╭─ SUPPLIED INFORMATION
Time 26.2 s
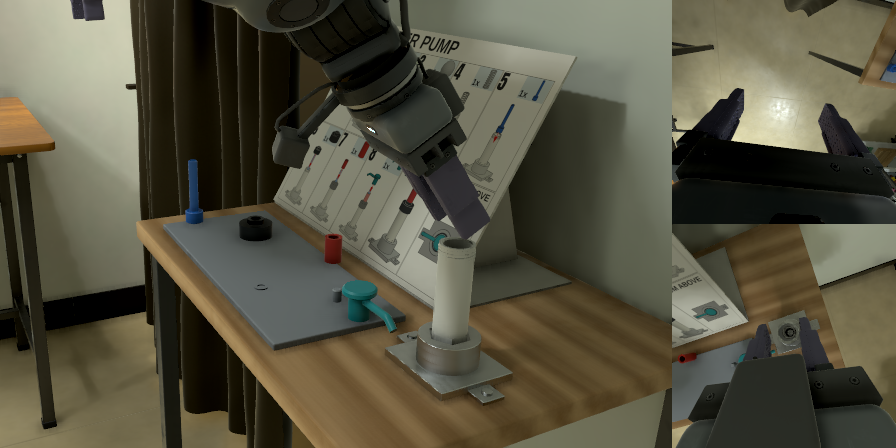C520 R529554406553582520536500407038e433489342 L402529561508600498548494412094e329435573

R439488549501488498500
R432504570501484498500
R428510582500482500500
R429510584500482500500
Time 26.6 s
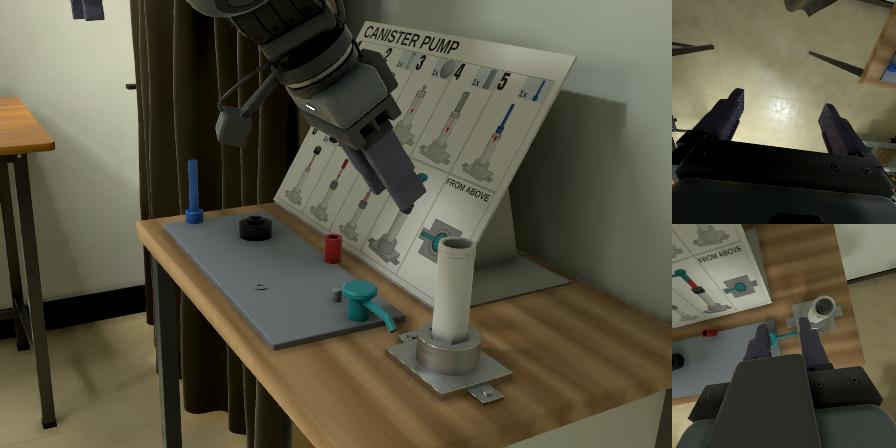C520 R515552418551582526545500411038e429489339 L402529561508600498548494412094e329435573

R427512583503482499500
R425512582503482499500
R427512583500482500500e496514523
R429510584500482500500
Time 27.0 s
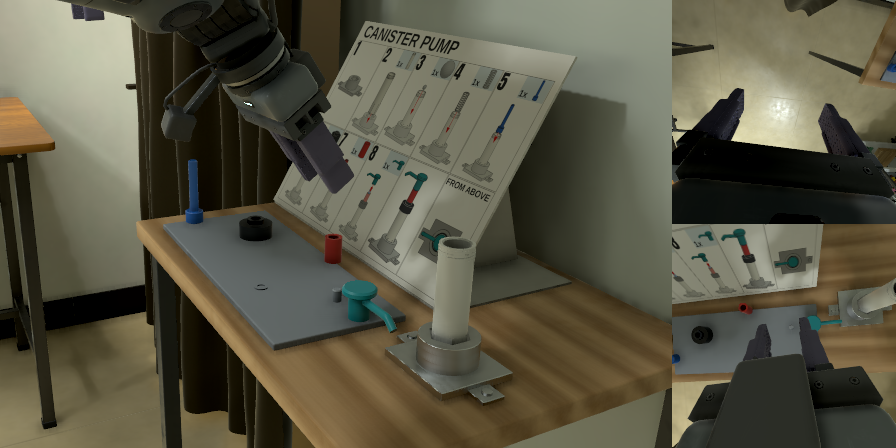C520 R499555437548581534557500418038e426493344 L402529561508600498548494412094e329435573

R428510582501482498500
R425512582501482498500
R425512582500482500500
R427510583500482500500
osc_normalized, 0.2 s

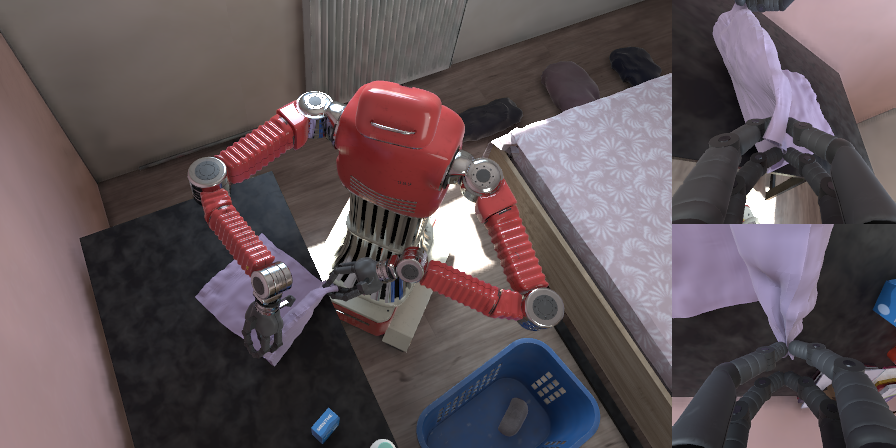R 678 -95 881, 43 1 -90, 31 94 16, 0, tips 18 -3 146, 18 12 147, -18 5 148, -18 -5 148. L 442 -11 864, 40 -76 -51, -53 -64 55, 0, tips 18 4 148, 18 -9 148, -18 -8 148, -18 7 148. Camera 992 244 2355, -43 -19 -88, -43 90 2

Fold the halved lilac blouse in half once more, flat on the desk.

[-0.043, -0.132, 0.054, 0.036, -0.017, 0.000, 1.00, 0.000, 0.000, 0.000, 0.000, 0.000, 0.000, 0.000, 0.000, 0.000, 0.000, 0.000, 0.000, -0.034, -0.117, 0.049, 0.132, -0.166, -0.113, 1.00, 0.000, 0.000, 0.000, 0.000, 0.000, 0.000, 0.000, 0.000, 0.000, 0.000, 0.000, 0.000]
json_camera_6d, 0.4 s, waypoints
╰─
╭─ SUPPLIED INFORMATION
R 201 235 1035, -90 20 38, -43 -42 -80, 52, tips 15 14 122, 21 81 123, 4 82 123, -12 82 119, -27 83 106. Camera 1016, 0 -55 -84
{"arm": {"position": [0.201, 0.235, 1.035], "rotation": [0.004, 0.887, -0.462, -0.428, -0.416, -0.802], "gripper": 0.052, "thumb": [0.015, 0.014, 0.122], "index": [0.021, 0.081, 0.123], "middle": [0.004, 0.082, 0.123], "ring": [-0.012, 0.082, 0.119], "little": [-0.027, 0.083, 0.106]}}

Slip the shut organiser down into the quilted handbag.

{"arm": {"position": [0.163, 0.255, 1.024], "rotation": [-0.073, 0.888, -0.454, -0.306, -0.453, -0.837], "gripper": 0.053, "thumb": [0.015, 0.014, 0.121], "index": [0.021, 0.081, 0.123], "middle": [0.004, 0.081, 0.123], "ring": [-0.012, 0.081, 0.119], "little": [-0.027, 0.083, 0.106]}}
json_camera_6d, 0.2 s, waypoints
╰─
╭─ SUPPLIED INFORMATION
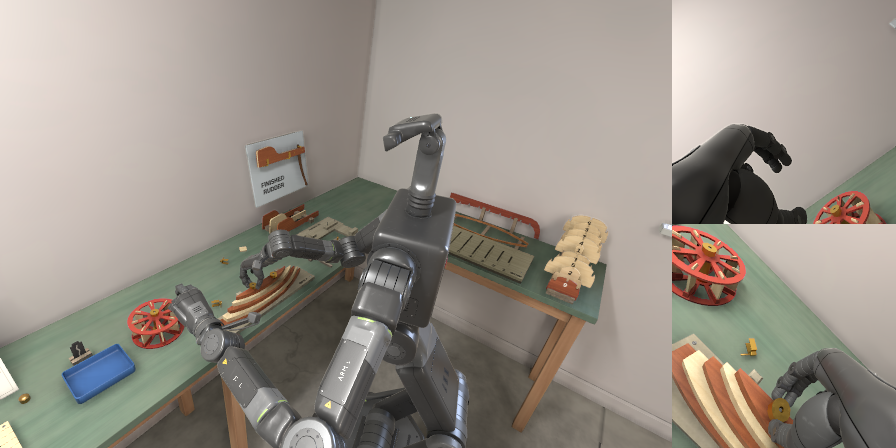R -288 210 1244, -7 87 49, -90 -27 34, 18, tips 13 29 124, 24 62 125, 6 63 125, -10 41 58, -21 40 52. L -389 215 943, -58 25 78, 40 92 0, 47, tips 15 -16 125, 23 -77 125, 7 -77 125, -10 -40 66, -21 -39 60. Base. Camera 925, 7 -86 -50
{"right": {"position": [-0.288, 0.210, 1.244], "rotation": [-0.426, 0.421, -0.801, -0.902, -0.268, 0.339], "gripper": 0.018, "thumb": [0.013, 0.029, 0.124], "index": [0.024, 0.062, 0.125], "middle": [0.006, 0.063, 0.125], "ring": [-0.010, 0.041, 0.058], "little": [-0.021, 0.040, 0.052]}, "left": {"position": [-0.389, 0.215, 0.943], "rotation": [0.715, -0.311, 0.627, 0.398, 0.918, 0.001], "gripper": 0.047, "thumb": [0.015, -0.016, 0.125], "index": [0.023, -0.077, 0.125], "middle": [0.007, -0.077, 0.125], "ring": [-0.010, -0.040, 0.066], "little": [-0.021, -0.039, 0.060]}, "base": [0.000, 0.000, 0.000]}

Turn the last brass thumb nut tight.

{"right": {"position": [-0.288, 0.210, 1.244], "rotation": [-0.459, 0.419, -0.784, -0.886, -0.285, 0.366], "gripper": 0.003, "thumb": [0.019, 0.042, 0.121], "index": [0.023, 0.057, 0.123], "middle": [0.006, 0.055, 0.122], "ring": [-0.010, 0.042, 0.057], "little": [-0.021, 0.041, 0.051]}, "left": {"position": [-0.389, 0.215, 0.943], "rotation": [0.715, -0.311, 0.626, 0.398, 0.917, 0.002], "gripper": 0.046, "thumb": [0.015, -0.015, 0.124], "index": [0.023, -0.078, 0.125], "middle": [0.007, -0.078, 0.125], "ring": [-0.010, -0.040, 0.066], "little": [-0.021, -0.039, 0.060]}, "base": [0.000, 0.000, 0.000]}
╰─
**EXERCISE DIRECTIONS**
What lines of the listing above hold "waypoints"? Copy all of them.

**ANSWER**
json_camera_6d, 0.4 s, waypoints
json_camera_6d, 0.2 s, waypoints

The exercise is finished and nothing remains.